賈島是因悲悽的身世和早年不堪的經歷,而有了逃避的念頭。

他是唐朝最笨的詩人,但他的推敲卻令後世念念不忘

正如聞一多所說:“於是他愛靜、愛冷,也愛這些情調的象徵——鶴、石、冰雪。黃昏與秋是傳統詩人的時間與季候,但他愛深夜過於黃昏,愛冬過於秋,他甚至愛貧、病、醜和恐怖。”

在許多人眼中,賈島刻字酌句是為“笨”、“蠢”,詩風悽惻、蕭颯,而“讀之使人不歡(嚴羽)”,甚至是如“蟲吟草間”。

但他們沒有去想,偌大個唐朝,能夠下筆千言,汪洋恣肆而文不加點,字字皆精,句句都妙者,也不過李白一人。

即便是與李白比肩的“詩聖”杜甫,不是也被調侃“借問別來太瘦生,總為從前作詩苦”,不是也感嘆“為人性僻耽佳句,語不驚人死不休”。

可見所謂“蠢”“笨”,實則不過是源於對作詩的痴迷與虔誠,“為伊消得人憔悴,衣帶漸寬終不悔”。

佛家將“痴”作“無明”解,認為一切的煩惱都是由於“痴”。

然而如果我們也曾深切地愛過什麼東西,便該懂得:

能有所痴,有所執,是多麼幸運的一件事。

他是唐朝最笨的詩人,但他的推敲卻令後世念念不忘

至於賈島詩風的淒冷、枯寂,則更是深受時代、身世的影響。

如孟郊、賈島者,身處中晚唐這樣一個孤舟飄蓬般的時代,所見所聞都是深秋的蕭瑟、衰敗,寒冬的死寂、肅殺,又如何能強求他們發出如李白“天生我材必有用,千金散盡還復來”般的豪言壯語。

一個時代必有一個時代的語言,如人飲水,冷暖自知。

如果說李白屬於盛唐,屬於那個萬國來朝、氣勢恢宏、昂揚自信的時代;

那麼賈島便屬於晚唐,屬於孤煙嘶馬,屬於落日斜陽,屬於每一個王朝的末世,屬於每一個跌宕時代裡悽惶無措的詩人們。

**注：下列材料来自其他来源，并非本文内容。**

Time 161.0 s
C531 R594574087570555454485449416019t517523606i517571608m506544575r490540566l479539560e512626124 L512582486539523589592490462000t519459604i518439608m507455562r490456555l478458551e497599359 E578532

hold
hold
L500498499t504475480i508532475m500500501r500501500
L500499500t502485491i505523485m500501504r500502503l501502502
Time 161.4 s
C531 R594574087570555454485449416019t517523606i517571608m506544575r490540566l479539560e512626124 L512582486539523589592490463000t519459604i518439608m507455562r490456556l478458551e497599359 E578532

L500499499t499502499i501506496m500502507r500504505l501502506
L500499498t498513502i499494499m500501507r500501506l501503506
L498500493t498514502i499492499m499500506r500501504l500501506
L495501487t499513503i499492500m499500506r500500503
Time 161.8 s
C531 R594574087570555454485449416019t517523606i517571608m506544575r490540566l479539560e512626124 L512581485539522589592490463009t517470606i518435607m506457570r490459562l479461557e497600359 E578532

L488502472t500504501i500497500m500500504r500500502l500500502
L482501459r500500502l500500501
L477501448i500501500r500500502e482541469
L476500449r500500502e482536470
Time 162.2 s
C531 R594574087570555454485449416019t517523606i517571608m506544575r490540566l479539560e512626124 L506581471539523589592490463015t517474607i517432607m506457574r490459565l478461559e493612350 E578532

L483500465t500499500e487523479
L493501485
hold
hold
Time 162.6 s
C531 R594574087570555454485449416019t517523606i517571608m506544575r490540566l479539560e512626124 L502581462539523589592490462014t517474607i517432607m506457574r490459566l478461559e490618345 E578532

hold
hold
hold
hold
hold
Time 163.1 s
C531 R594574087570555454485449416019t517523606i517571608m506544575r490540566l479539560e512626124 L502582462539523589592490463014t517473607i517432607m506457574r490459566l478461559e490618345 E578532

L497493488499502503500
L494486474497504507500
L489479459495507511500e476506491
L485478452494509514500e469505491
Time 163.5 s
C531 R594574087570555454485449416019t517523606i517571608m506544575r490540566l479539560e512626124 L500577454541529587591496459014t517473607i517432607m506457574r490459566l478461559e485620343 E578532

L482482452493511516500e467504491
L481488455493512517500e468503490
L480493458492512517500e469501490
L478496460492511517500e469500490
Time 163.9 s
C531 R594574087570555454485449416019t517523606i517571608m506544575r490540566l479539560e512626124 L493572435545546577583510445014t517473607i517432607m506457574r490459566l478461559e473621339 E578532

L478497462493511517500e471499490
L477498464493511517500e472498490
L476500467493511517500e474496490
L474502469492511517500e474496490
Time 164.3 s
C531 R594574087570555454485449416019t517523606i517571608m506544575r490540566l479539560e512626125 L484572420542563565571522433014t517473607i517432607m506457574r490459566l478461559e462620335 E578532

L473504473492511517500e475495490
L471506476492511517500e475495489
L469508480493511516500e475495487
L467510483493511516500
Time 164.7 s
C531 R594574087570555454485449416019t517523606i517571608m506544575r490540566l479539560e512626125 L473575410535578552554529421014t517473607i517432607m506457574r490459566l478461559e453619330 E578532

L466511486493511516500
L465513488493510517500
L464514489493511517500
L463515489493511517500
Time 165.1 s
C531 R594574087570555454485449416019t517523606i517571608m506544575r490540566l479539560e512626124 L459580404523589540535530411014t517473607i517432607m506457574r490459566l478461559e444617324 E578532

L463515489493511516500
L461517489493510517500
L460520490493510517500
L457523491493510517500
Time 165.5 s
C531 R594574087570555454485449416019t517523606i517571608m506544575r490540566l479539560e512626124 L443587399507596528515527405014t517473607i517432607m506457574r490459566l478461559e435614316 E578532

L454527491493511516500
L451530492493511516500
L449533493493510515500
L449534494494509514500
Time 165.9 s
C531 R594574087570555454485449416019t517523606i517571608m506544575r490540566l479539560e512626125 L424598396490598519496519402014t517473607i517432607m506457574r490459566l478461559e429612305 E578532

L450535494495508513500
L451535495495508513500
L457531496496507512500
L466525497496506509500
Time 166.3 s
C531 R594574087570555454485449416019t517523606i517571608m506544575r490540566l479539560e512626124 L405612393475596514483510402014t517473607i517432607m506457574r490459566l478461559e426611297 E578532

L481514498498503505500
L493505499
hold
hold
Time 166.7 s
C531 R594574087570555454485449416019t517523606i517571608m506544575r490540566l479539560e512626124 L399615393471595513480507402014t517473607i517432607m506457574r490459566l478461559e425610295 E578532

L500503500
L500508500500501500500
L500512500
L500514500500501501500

於是有了五代時期所謂的“賈島時代”;有了宋初的“九僧”、“晚唐體”;有了宋末的“永嘉四靈”、“江湖詩派”;有了明末的“竟陵派”;有了晚清的“同光體”。

兩句三年得,一吟雙淚流。

知音如不賞,歸臥故山秋。

賈島一生都在困頓中度過,去世的時候,家中貧無一錢,只餘一頭病驢,一張舊琴。

他是把自己整個的人生,所有的心血都投入到了詩歌中了。

據說每到歲末,他就會把自己一年所寫的詩稿供奉到几案上,焚香敬拜道:“這是我一年來的苦心之作啊!”

他是唐朝最笨的詩人,但他的推敲卻令後世念念不忘

曹雪芹在《紅樓夢》開篇自述:

滿紙荒唐言,一把辛酸淚。

都雲作者痴,誰解其中味?

那麼而今,我們又是否能讀懂賈島那字斟句酌、嘔心泣血裡深藏的滋味呢?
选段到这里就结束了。